Just a bit of fundamentals. Effectively data ETL, ELT and data provisioning platforms are predominantly schema typed and this isn’t going away whilst we’re on silicon chips. The primary reason for this is performance! Even in MPP architectures you’re going to hit a strongly typed schema at some point; you can’t escape the entropy of information.
SSIS has to size a memory pipeline for it’s given data feed. It does this so it can shovel the data through fast distributed or not; and just to mention the next version of SSIS can be distributed on multiple servers (perhaps we’ll see in Azure 1 day). SSIS provides a hugely flexible and re-usable GUI to pretty much build any workflow and data feed your abilities will allow; so what’s the rub?
Each SSIS executable you create has specific use and definition of metadata, with re-usable but very low level features that are click-tastic enough to give you RSI after one large project. It’s labour intensive to the max and subsequently error prone.
Designers cannot separate the metadata definitions from re-usable implementation patterns
This is a real pain… Why can’t I just build a template SSIS package dimension load and fire in my metadata definition for all my dimensions and implement them all with a single click of a mouse getting all the re-use of fully tested code that any sane software engineer would expect? Well you can but not with VS alone; enter BIML
In short BIML (Business Intelligence Markup Language) returns SSIS back to a respectable coding experience where I can define my template SSIS patterns using readable XML, hook up a central metadata repository using C# and generate all my DW feeds. Now we’re talking… proper code re-use delivering specific and fast SSIS executables.

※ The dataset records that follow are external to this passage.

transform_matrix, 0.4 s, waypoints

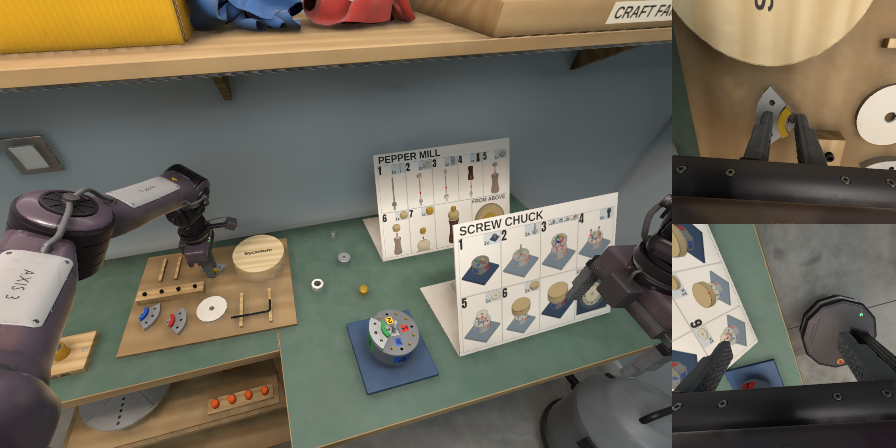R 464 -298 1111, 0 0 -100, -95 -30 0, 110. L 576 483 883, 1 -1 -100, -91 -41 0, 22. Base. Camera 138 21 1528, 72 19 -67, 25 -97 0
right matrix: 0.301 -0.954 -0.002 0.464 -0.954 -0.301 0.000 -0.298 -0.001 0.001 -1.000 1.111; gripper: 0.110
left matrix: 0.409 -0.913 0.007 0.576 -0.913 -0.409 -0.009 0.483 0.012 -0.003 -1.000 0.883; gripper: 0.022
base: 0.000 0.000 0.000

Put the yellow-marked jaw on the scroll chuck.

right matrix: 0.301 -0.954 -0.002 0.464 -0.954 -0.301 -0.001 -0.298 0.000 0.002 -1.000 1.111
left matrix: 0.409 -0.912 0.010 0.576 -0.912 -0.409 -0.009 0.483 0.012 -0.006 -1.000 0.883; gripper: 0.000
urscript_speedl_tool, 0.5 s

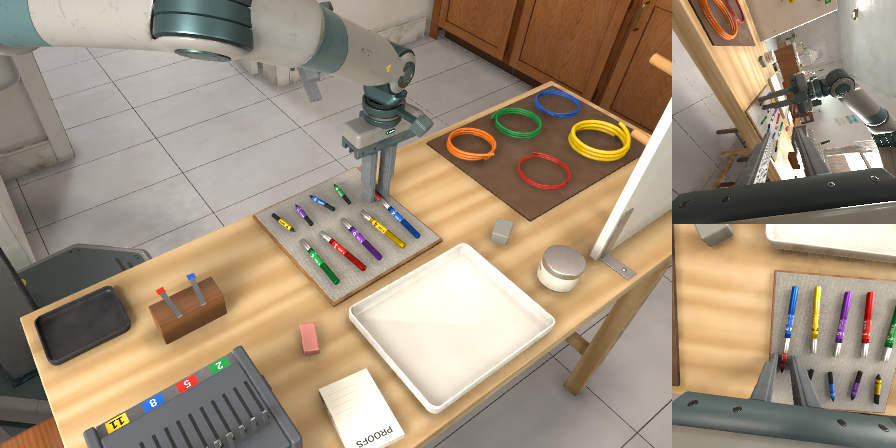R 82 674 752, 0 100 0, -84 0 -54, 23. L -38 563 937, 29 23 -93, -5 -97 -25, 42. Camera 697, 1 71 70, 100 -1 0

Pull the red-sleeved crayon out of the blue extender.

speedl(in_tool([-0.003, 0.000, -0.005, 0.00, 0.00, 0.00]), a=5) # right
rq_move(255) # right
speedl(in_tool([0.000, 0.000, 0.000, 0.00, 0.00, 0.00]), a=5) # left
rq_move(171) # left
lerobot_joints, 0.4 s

So what’s this about T4 Templates then?
Well BIML is only free to a point (BIML Express). It does have a fully blown IDE (Mist) if you have the bucks. Also a lot of good SSIS patterns for some of the more upstream transformations require relatively complicated stored procedures that can’t be created using BIML templates. You can of course write your own metadata SQL wrapper using C# which is a fair amount of leg work to say the least – it’s a long road I have been on it.
Another option is dynamic SQL – which in my humble opinion are 2 words that should never go together! Why? Because SQL is terrible for text parsing / code generation and all the other reasons that are just too upsetting to list.
Or… you can use T4 Templates!
T4 Templates have been in Visual Studio since 2005. They’re basically a similar concept to BIML except the language can just be any text – not just BIML. I can basically template out any other language using C# to dynamically push in metadata in very much the same way that BIML works. I’m not just limited to a specific language either it could be used to create SQL procedures, Azure Data Factory json pipelines, Azure Data Lake jobs or C#.
It was included in Visual Studio specifically for templating Code Generation for design time or run time. It’s used by visual studio itself to generate code from UI designers such as Entity Framework for example. T4 comes from the abbreviation of:
- Text – dynamically creates text output using template files
- Template – a combination of text blocks & control logic written in C# or VB.net
- Transformation – transforms the text in executable code and executes to produce the final output
- Toolkit – a set of assemblies packaged into Visual Studio
There are 2 types of Templates that can be used:
- Design Time – Templates are executed at design to generate code
- Run Time – Executed when the application executes are compiled into classes in the application. They can receive parameters and sit within control logic.
Using T4 Instead of BIML
It’s a non-starter, forget it! Whilst you could script out SSIS packages using the native XML it’s just not (that) human readable. BIML brings the mark-up language to party which is more human readable by a country mile. You’d be mad to try to script out native SSIS XML whilst BIML express is available for free.
Design or Run Time
On the topic of code generating code. Should we be generating and executing code during design time or run time? I’ve seen various flavours of frameworks that do both or somewhere in between.
I’m a firm believer that code generation should only occur during design time or more specifically during a development process. The development process has all the bells and whistles required to help manage risk during a code generation exercise e.g. accidentally loading live data to an unsecured area of access or loading DEV data into live not to mention all the other bugs and failures that could occur.
Do we really want dynamic code executing in live that has never run before? Also debugging and issue resolution is an enormous pain in the neck if the code that ran isn’t available, easy to isolate and debug – dynamic run time frameworks written in anger tend to be low on support features and over complicated!
Also the arguments for dynamic run time seem to be around circumventing bureaucratic change control that was put in place because of a poor development process. The solution to a robust agile BI development isn’t slipping in a cheeky back door to make clandestine changes it is in fact continuous integration which is a whole other detailed topic.
To use T4 templates with BIML frameworks we use the run time execution type but during the development process since we can call the classes using C# that BIML executes during package creation. So in that respect they execute at the run time of BIML execution not the run time of the warehouse load.
I’ve still yet to come across a team fully automating the delivery of a data warehouse using meta-data. The tools are available (and free) so I’m not sure what the barriers are.